L2 · Data Operations⚠ not certain from listing

Not certain from the listing — No details on training data pipelines or datasets are provided. Standard threats include training data poisoning (if models are continuously fine-tuned on user uploads) and potential copyright or privacy violations if training data contained unauthorized imagery.

L3 · Agent Frameworks⚠ not certain from listing

Not certain from the listing — The tool does not appear to use an agentic orchestration framework, planning mechanisms, or tool-calling capabilities, operating instead as a static, deterministic image processing pipeline.

L4 · Deployment & Infrastructure⚠ not certain from listing

Not certain from the listing — Infrastructure details are omitted. Standard threats include server-side request forgery (SSRF) if the service allows uploading images via URL, and resource exhaustion (DoS) due to the high GPU compute requirements of 10x super-resolution.

L5 · Evaluation & Observability⚠ not certain from listing

Not certain from the listing — No observability, logging, or output guardrails are mentioned. Gaps in monitoring could allow users to process inappropriate or policy-violating imagery without detection, or fail to detect model drift in reconstruction quality.

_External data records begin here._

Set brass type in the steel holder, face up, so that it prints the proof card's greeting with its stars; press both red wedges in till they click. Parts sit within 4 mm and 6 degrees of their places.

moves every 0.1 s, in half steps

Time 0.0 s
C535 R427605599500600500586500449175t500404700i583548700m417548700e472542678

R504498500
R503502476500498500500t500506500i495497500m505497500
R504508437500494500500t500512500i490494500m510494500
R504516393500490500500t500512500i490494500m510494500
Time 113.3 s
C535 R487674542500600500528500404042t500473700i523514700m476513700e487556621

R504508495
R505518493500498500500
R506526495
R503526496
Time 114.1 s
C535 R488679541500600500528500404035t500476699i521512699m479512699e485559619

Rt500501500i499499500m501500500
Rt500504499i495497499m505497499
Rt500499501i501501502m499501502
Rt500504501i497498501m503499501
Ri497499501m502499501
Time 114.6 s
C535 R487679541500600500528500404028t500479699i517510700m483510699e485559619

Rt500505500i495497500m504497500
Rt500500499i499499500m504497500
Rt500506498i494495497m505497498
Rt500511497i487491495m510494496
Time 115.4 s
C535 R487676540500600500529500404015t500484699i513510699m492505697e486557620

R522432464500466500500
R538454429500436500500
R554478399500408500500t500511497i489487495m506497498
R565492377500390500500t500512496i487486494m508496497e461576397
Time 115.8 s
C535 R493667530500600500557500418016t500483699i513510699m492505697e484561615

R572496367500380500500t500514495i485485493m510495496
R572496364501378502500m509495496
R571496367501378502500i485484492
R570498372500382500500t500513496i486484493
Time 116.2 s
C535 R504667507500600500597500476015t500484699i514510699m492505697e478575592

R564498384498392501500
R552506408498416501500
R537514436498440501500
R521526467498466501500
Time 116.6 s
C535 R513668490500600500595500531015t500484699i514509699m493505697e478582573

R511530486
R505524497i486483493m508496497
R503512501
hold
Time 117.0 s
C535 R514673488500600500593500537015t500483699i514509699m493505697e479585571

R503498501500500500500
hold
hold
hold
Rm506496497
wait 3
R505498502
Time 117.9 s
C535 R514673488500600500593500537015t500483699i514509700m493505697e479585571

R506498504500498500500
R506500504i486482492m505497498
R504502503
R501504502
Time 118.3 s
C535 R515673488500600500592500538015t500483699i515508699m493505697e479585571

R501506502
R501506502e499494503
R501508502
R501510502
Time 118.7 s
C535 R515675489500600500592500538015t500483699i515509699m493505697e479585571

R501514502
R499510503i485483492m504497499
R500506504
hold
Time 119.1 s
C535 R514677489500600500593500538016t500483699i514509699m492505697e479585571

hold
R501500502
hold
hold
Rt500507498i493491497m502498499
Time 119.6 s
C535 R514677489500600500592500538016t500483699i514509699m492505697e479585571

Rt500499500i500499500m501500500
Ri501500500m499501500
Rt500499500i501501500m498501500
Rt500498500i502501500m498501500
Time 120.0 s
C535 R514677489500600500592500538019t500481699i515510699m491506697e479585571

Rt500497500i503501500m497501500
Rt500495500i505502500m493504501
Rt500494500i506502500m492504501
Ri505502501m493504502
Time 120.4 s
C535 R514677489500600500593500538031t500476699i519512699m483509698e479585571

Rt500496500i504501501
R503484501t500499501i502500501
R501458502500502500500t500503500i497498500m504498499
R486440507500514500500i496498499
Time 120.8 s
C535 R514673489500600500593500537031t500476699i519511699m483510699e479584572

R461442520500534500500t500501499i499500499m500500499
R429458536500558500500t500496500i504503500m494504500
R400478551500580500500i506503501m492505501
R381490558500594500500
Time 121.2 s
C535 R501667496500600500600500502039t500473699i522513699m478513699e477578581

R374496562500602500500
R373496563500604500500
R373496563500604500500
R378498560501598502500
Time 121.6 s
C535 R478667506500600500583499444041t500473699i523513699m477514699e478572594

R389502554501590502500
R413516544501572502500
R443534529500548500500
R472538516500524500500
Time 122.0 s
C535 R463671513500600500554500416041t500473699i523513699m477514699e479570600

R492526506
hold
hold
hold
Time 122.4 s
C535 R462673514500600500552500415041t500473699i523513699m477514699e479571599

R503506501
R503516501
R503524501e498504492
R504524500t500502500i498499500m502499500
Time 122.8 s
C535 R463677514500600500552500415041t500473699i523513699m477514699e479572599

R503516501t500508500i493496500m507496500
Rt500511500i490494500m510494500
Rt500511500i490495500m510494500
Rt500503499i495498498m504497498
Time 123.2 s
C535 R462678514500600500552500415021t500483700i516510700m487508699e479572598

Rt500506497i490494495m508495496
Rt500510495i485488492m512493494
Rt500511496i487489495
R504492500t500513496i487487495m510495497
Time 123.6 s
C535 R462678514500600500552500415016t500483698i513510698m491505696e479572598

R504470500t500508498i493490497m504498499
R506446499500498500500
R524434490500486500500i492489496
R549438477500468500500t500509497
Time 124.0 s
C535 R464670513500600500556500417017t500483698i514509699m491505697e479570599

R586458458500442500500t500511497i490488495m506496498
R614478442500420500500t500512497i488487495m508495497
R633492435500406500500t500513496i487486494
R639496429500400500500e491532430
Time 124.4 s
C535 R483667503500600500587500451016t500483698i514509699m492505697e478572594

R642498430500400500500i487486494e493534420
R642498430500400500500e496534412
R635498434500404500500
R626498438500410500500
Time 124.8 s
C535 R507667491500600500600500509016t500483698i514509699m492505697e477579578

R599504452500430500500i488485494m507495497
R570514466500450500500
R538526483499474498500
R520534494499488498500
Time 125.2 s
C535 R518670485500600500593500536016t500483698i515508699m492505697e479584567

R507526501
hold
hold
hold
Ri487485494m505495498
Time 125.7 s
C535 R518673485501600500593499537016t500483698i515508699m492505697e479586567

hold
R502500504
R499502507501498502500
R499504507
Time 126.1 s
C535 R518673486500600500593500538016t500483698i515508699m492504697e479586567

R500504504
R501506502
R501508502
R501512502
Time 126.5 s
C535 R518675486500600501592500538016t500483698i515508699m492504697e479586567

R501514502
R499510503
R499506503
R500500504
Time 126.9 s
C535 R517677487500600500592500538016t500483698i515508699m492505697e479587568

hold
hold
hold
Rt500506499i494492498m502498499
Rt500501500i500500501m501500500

L6 · Security & Compliance (cross-cutting)✓ mapped

The listing explicitly claims 'Privacy-First Processing' featuring encrypted transmission and automatic deletion of uploaded files. While this mitigates data retention risks, there is no mention of formal compliance certifications (e.g., SOC2, GDPR) or user authentication controls.

L7 · Agent Ecosystem⚠ not certain from listing

Not certain from the listing — This is a standalone vertical application with no indicated multi-agent interactions, marketplace integrations, or external ecosystem dependencies, making ecosystem-level threats negligible.

MAESTRO — the 7-layer agentic threat-modeling framework (Cloud Security Alliance / Ken Huang).